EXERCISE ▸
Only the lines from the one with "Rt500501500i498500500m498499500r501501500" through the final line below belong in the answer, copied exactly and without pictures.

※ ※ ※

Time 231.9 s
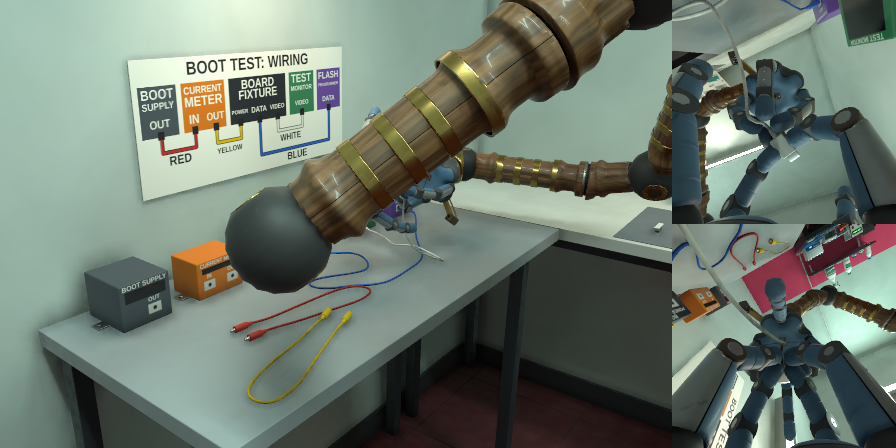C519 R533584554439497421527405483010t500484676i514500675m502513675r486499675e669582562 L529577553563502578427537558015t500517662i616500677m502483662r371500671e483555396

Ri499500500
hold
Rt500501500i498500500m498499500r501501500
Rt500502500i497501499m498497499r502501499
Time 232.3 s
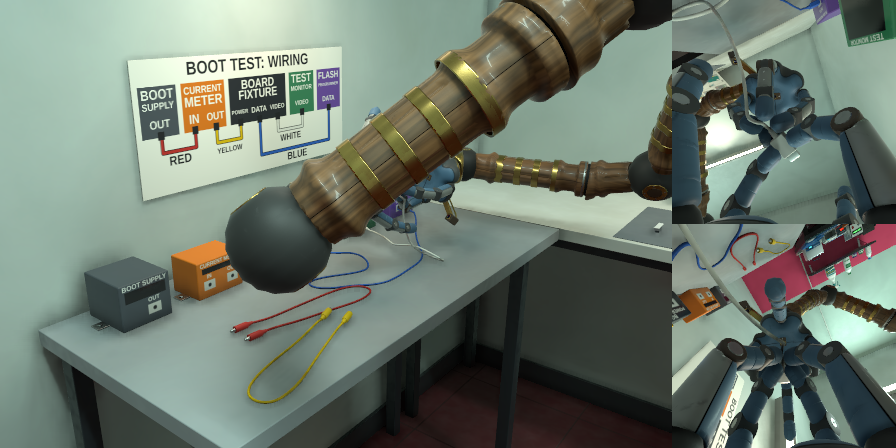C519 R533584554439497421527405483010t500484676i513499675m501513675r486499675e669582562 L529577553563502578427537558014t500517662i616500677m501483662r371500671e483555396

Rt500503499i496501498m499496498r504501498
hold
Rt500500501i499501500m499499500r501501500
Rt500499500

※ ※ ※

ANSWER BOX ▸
Rt500501500i498500500m498499500r501501500
Rt500502500i497501499m498497499r502501499
Time 232.3 s
C519 R533584554439497421527405483010t500484676i513499675m501513675r486499675e669582562 L529577553563502578427537558014t500517662i616500677m501483662r371500671e483555396

Rt500503499i496501498m499496498r504501498
hold
Rt500500501i499501500m499499500r501501500
Rt500499500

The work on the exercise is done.